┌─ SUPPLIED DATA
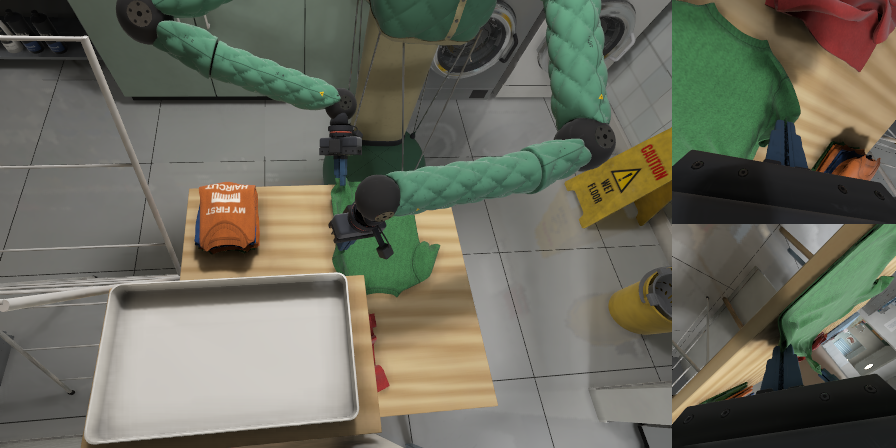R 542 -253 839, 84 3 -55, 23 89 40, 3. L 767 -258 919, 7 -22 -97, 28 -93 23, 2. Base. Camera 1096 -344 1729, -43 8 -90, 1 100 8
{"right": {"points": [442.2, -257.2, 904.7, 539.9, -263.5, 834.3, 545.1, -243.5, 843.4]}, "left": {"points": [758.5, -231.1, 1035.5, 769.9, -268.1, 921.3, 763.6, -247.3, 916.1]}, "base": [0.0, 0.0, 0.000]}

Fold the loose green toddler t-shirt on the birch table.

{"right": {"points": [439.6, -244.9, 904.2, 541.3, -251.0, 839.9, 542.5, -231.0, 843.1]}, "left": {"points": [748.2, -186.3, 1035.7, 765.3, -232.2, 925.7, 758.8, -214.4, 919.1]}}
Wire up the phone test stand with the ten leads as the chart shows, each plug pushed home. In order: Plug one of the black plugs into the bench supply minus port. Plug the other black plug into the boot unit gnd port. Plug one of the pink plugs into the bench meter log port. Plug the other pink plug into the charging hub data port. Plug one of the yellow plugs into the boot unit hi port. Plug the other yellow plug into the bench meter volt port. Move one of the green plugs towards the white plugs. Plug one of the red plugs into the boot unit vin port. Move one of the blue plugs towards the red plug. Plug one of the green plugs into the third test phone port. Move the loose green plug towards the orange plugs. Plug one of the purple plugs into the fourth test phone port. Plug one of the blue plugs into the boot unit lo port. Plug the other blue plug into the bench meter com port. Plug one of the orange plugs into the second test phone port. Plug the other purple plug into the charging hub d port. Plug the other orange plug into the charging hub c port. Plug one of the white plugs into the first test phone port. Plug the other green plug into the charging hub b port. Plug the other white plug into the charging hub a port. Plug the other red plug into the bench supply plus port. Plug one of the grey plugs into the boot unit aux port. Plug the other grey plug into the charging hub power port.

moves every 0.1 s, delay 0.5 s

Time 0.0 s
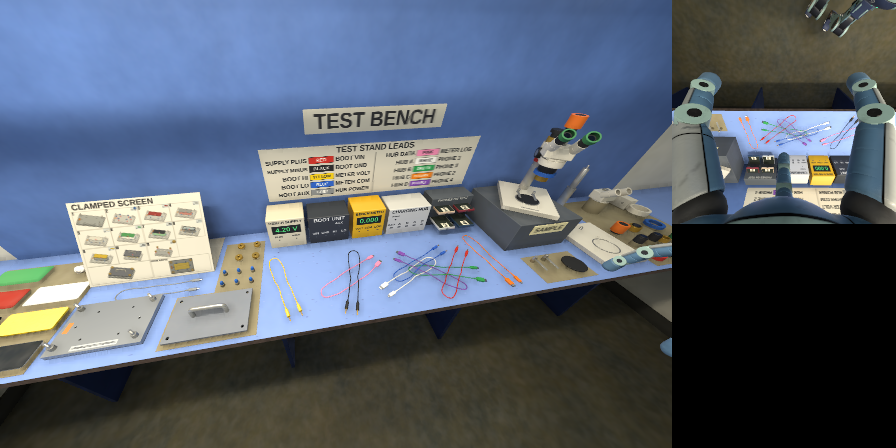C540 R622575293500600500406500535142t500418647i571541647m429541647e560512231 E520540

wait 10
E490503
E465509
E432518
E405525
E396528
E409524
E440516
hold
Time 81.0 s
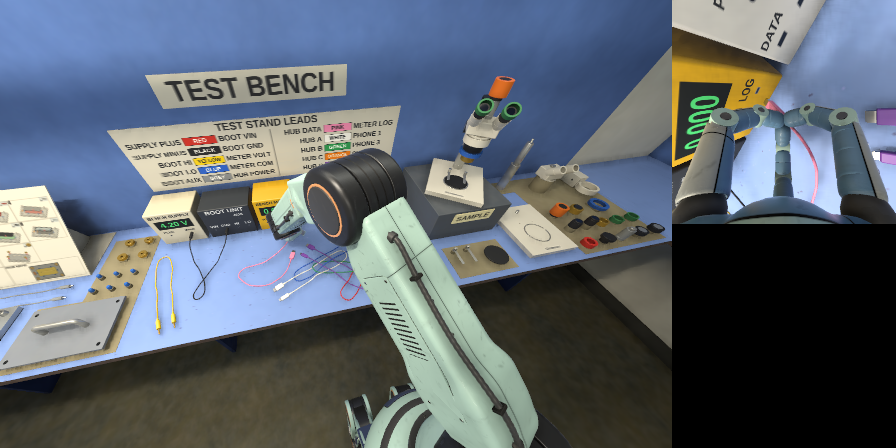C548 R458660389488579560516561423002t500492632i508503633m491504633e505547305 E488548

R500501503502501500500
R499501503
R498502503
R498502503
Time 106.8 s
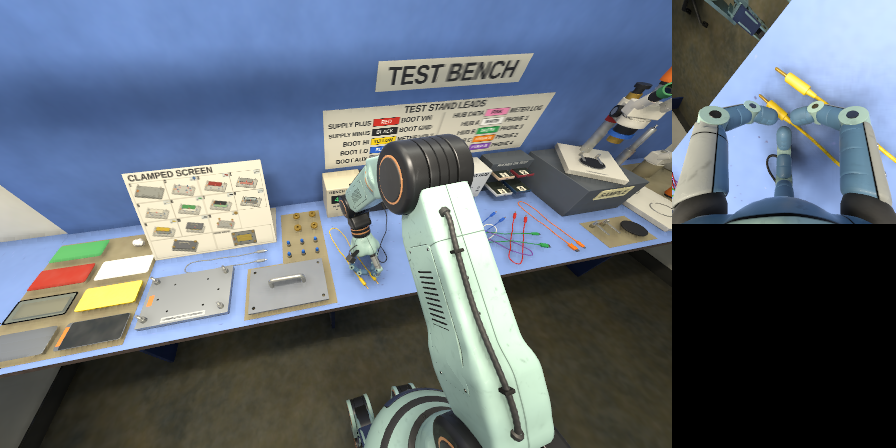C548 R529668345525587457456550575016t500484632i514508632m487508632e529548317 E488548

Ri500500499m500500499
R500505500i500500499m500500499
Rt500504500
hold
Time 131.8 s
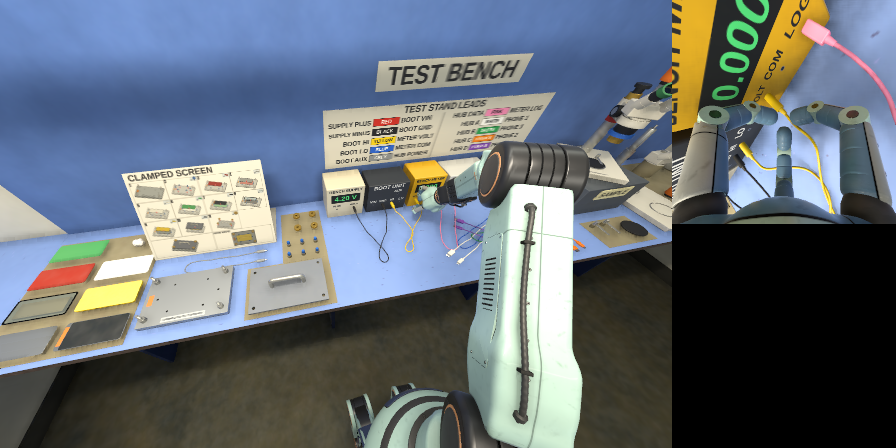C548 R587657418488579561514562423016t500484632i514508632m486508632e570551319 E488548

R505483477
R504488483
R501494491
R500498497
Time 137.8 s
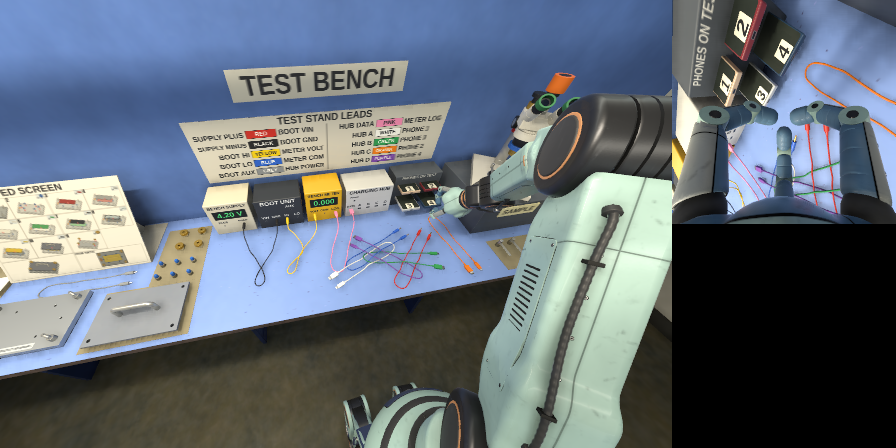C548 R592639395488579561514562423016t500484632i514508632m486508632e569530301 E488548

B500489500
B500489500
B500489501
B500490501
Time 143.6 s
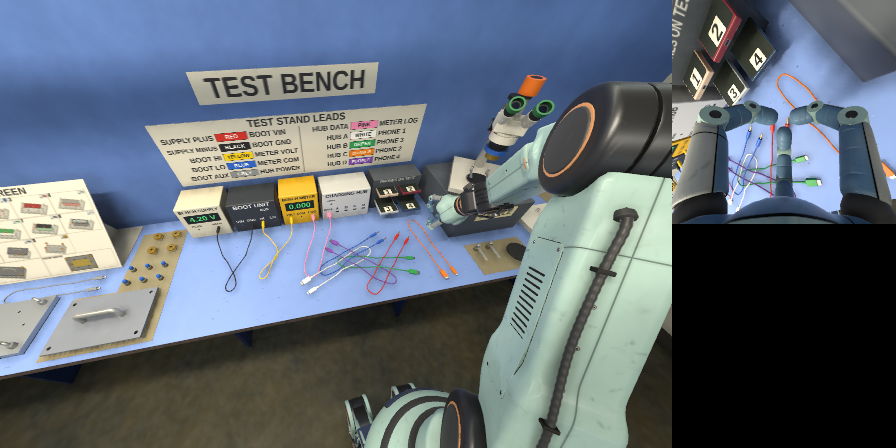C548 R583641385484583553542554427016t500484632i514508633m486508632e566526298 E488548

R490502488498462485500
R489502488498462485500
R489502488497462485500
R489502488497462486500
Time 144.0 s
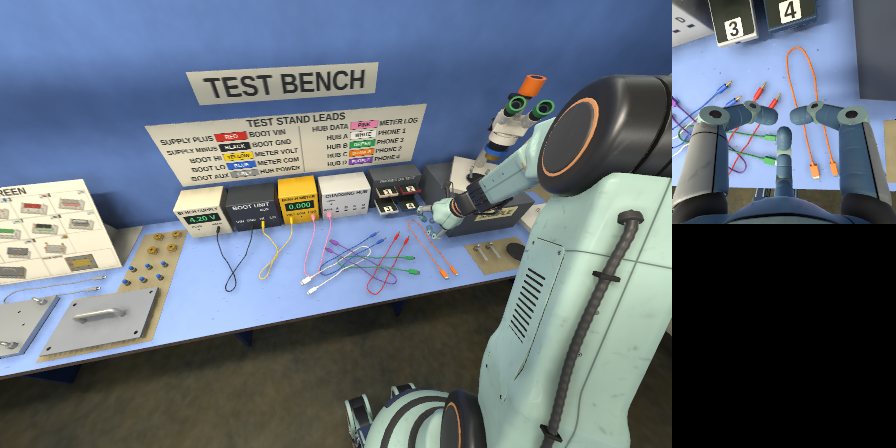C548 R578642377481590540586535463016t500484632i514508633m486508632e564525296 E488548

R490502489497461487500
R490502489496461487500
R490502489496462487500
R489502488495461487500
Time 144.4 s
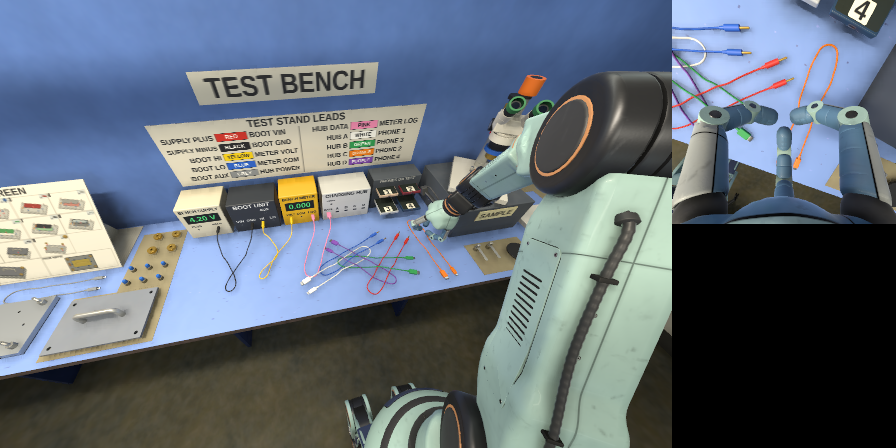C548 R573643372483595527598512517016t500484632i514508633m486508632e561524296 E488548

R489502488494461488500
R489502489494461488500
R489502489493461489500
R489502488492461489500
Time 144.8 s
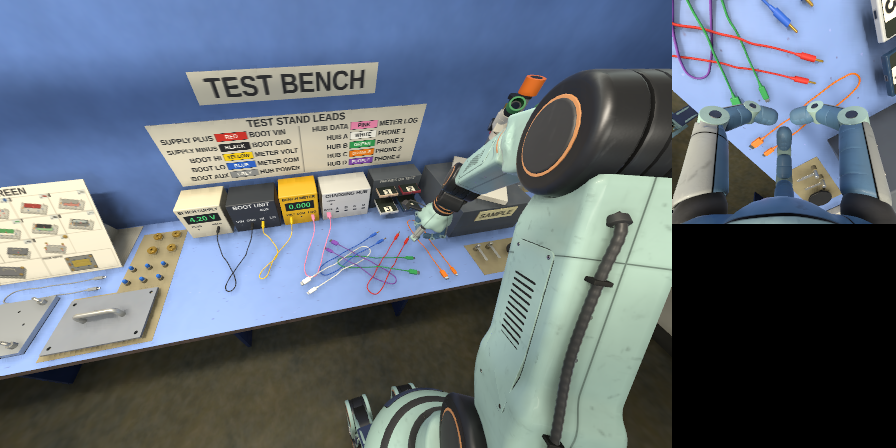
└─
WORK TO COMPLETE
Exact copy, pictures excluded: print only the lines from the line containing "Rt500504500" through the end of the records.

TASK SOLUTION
Rt500504500
hold
Time 131.8 s
C548 R587657418488579561514562423016t500484632i514508632m486508632e570551319 E488548

R505483477
R504488483
R501494491
R500498497
Time 137.8 s
C548 R592639395488579561514562423016t500484632i514508632m486508632e569530301 E488548

B500489500
B500489500
B500489501
B500490501
Time 143.6 s
C548 R583641385484583553542554427016t500484632i514508633m486508632e566526298 E488548

R490502488498462485500
R489502488498462485500
R489502488497462485500
R489502488497462486500
Time 144.0 s
C548 R578642377481590540586535463016t500484632i514508633m486508632e564525296 E488548

R490502489497461487500
R490502489496461487500
R490502489496462487500
R489502488495461487500
Time 144.4 s
C548 R573643372483595527598512517016t500484632i514508633m486508632e561524296 E488548

R489502488494461488500
R489502489494461488500
R489502489493461489500
R489502488492461489500
Time 144.8 s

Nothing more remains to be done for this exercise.